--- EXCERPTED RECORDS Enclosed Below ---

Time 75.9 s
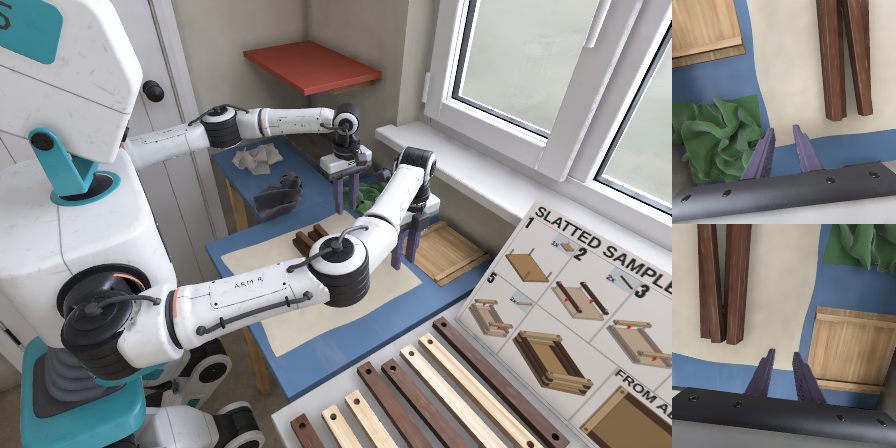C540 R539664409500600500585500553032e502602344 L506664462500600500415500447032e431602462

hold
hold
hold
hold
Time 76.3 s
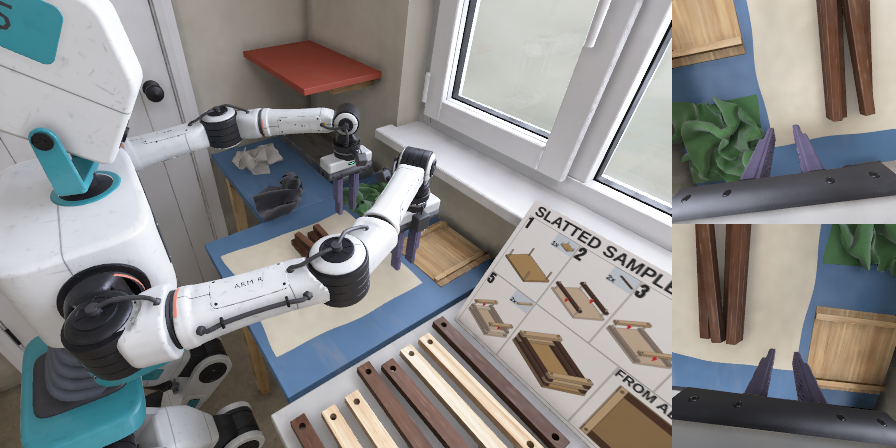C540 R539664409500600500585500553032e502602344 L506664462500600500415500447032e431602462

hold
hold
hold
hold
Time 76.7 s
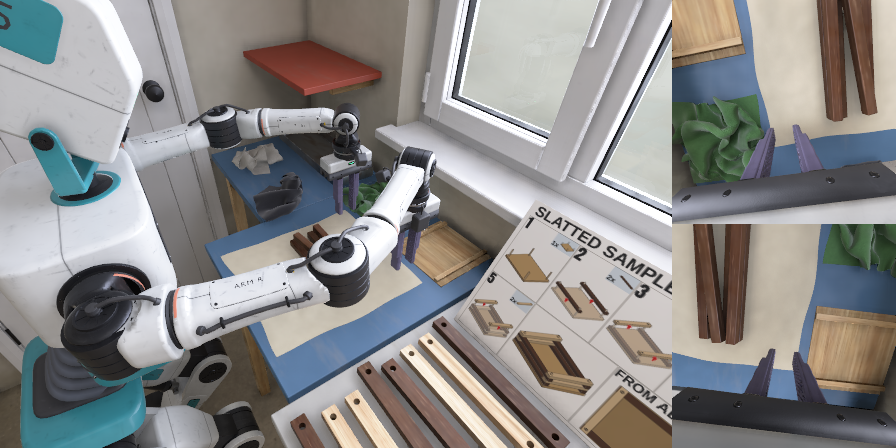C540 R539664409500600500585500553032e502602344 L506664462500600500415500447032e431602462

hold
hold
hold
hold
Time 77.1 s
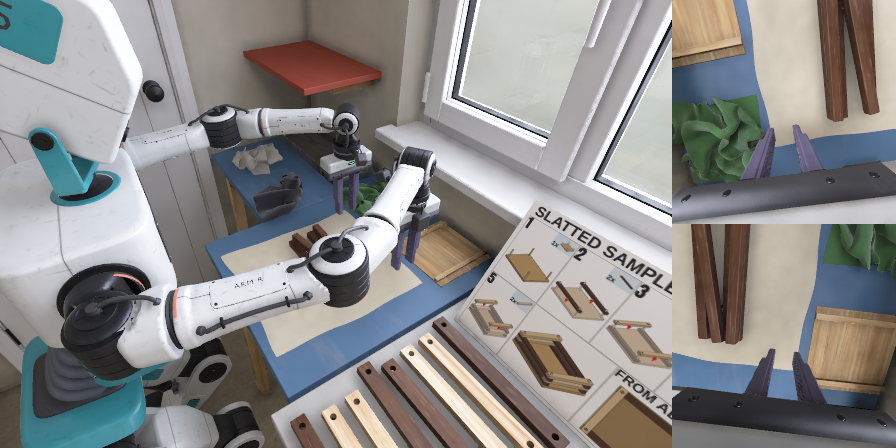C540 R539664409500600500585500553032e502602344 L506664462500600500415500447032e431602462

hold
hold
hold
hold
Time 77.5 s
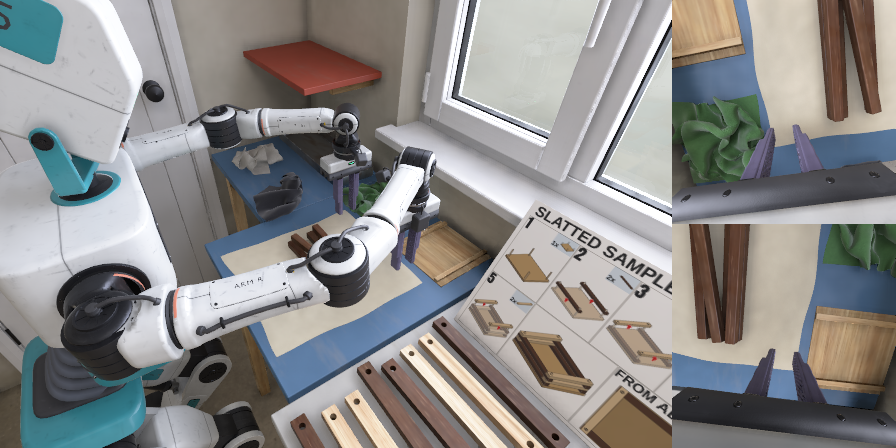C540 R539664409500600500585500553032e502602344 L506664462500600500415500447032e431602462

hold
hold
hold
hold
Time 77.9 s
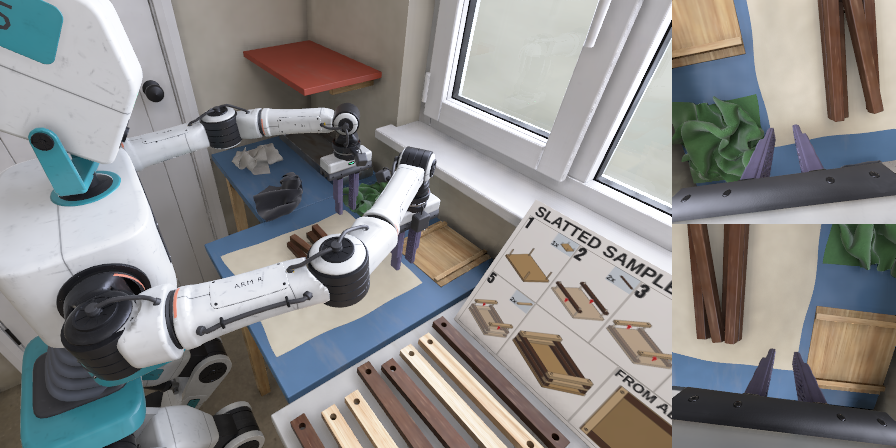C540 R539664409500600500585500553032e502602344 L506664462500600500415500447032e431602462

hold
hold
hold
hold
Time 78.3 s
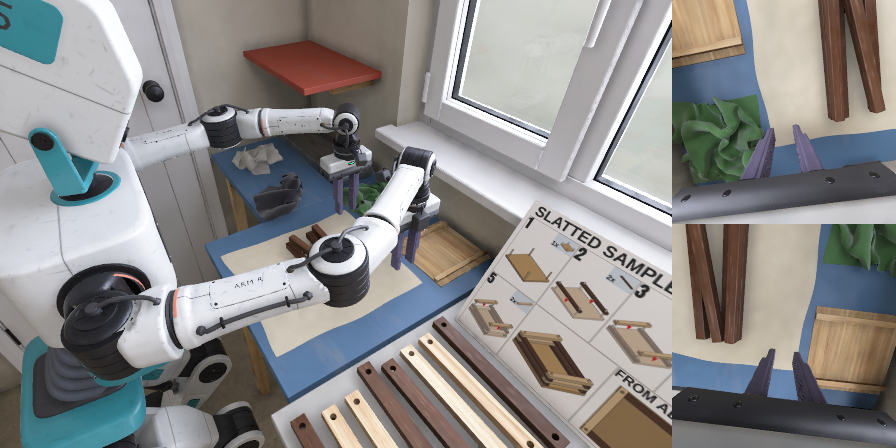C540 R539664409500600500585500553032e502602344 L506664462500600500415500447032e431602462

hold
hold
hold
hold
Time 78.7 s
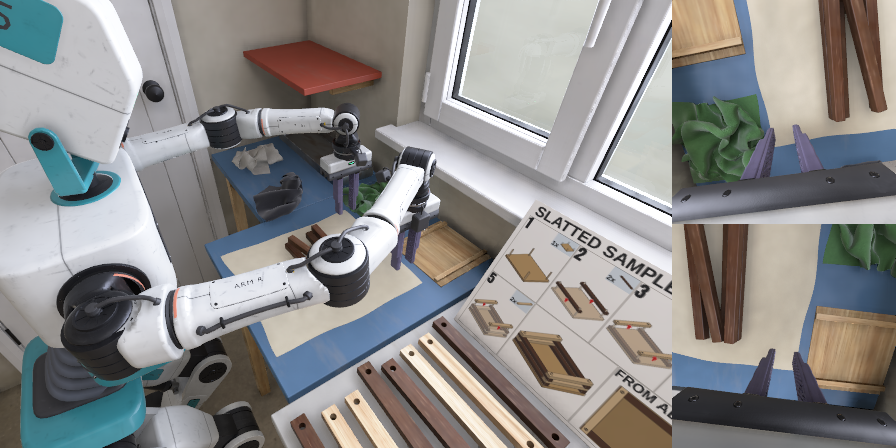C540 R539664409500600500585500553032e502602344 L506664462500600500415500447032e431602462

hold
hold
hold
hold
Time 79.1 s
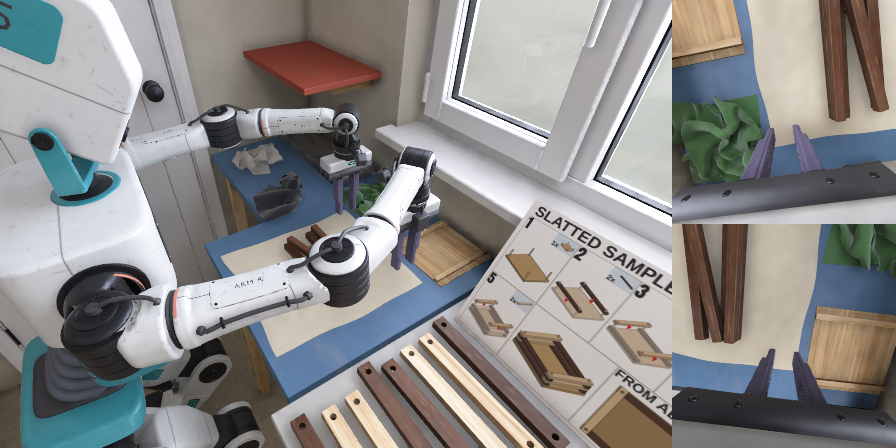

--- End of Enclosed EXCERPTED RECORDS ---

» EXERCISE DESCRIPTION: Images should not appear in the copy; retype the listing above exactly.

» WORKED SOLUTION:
Time 75.9 s
C540 R539664409500600500585500553032e502602344 L506664462500600500415500447032e431602462

hold
hold
hold
hold
Time 76.3 s
C540 R539664409500600500585500553032e502602344 L506664462500600500415500447032e431602462

hold
hold
hold
hold
Time 76.7 s
C540 R539664409500600500585500553032e502602344 L506664462500600500415500447032e431602462

hold
hold
hold
hold
Time 77.1 s
C540 R539664409500600500585500553032e502602344 L506664462500600500415500447032e431602462

hold
hold
hold
hold
Time 77.5 s
C540 R539664409500600500585500553032e502602344 L506664462500600500415500447032e431602462

hold
hold
hold
hold
Time 77.9 s
C540 R539664409500600500585500553032e502602344 L506664462500600500415500447032e431602462

hold
hold
hold
hold
Time 78.3 s
C540 R539664409500600500585500553032e502602344 L506664462500600500415500447032e431602462

hold
hold
hold
hold
Time 78.7 s
C540 R539664409500600500585500553032e502602344 L506664462500600500415500447032e431602462

hold
hold
hold
hold
Time 79.1 s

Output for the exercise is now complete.